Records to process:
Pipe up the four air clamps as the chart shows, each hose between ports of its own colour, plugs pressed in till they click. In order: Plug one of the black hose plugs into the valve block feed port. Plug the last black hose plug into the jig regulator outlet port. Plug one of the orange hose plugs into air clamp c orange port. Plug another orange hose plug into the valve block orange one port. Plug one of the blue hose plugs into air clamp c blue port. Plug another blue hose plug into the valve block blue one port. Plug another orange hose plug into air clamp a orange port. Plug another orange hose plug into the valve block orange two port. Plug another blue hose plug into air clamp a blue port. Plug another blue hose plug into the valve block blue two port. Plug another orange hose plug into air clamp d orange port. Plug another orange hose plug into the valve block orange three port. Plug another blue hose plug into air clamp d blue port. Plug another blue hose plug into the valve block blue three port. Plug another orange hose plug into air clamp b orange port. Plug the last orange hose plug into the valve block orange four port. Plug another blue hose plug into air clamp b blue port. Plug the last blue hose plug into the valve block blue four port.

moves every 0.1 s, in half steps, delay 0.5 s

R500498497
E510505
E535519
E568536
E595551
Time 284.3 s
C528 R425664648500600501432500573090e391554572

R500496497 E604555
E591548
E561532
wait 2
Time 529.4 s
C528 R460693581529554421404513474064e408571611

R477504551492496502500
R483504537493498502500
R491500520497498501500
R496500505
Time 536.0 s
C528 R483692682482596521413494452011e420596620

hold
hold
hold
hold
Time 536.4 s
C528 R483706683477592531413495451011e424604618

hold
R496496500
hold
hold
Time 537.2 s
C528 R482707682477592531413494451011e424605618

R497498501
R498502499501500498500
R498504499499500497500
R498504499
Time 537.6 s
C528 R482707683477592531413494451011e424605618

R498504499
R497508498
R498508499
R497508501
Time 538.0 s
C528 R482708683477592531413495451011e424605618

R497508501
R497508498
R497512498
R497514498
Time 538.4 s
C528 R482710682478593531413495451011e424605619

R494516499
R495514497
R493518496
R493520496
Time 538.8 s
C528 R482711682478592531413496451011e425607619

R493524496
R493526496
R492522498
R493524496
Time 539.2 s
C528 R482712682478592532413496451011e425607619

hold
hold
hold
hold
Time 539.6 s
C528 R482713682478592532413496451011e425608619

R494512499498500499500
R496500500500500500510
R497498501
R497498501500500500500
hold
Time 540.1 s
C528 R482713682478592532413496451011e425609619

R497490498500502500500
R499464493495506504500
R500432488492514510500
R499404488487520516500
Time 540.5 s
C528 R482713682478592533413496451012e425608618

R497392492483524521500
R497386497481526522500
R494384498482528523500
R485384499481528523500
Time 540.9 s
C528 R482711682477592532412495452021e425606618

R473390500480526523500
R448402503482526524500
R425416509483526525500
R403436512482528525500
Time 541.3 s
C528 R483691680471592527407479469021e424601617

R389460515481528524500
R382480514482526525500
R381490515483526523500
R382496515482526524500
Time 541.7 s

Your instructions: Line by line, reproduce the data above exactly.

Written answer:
Pipe up the four air clamps as the chart shows, each hose between ports of its own colour, plugs pressed in till they click. In order: Plug one of the black hose plugs into the valve block feed port. Plug the last black hose plug into the jig regulator outlet port. Plug one of the orange hose plugs into air clamp c orange port. Plug another orange hose plug into the valve block orange one port. Plug one of the blue hose plugs into air clamp c blue port. Plug another blue hose plug into the valve block blue one port. Plug another orange hose plug into air clamp a orange port. Plug another orange hose plug into the valve block orange two port. Plug another blue hose plug into air clamp a blue port. Plug another blue hose plug into the valve block blue two port. Plug another orange hose plug into air clamp d orange port. Plug another orange hose plug into the valve block orange three port. Plug another blue hose plug into air clamp d blue port. Plug another blue hose plug into the valve block blue three port. Plug another orange hose plug into air clamp b orange port. Plug the last orange hose plug into the valve block orange four port. Plug another blue hose plug into air clamp b blue port. Plug the last blue hose plug into the valve block blue four port.

moves every 0.1 s, in half steps, delay 0.5 s

R500498497
E510505
E535519
E568536
E595551
Time 284.3 s
C528 R425664648500600501432500573090e391554572

R500496497 E604555
E591548
E561532
wait 2
Time 529.4 s
C528 R460693581529554421404513474064e408571611

R477504551492496502500
R483504537493498502500
R491500520497498501500
R496500505
Time 536.0 s
C528 R483692682482596521413494452011e420596620

hold
hold
hold
hold
Time 536.4 s
C528 R483706683477592531413495451011e424604618

hold
R496496500
hold
hold
Time 537.2 s
C528 R482707682477592531413494451011e424605618

R497498501
R498502499501500498500
R498504499499500497500
R498504499
Time 537.6 s
C528 R482707683477592531413494451011e424605618

R498504499
R497508498
R498508499
R497508501
Time 538.0 s
C528 R482708683477592531413495451011e424605618

R497508501
R497508498
R497512498
R497514498
Time 538.4 s
C528 R482710682478593531413495451011e424605619

R494516499
R495514497
R493518496
R493520496
Time 538.8 s
C528 R482711682478592531413496451011e425607619

R493524496
R493526496
R492522498
R493524496
Time 539.2 s
C528 R482712682478592532413496451011e425607619

hold
hold
hold
hold
Time 539.6 s
C528 R482713682478592532413496451011e425608619

R494512499498500499500
R496500500500500500510
R497498501
R497498501500500500500
hold
Time 540.1 s
C528 R482713682478592532413496451011e425609619

R497490498500502500500
R499464493495506504500
R500432488492514510500
R499404488487520516500
Time 540.5 s
C528 R482713682478592533413496451012e425608618

R497392492483524521500
R497386497481526522500
R494384498482528523500
R485384499481528523500
Time 540.9 s
C528 R482711682477592532412495452021e425606618

R473390500480526523500
R448402503482526524500
R425416509483526525500
R403436512482528525500
Time 541.3 s
C528 R483691680471592527407479469021e424601617

R389460515481528524500
R382480514482526525500
R381490515483526523500
R382496515482526524500
Time 541.7 s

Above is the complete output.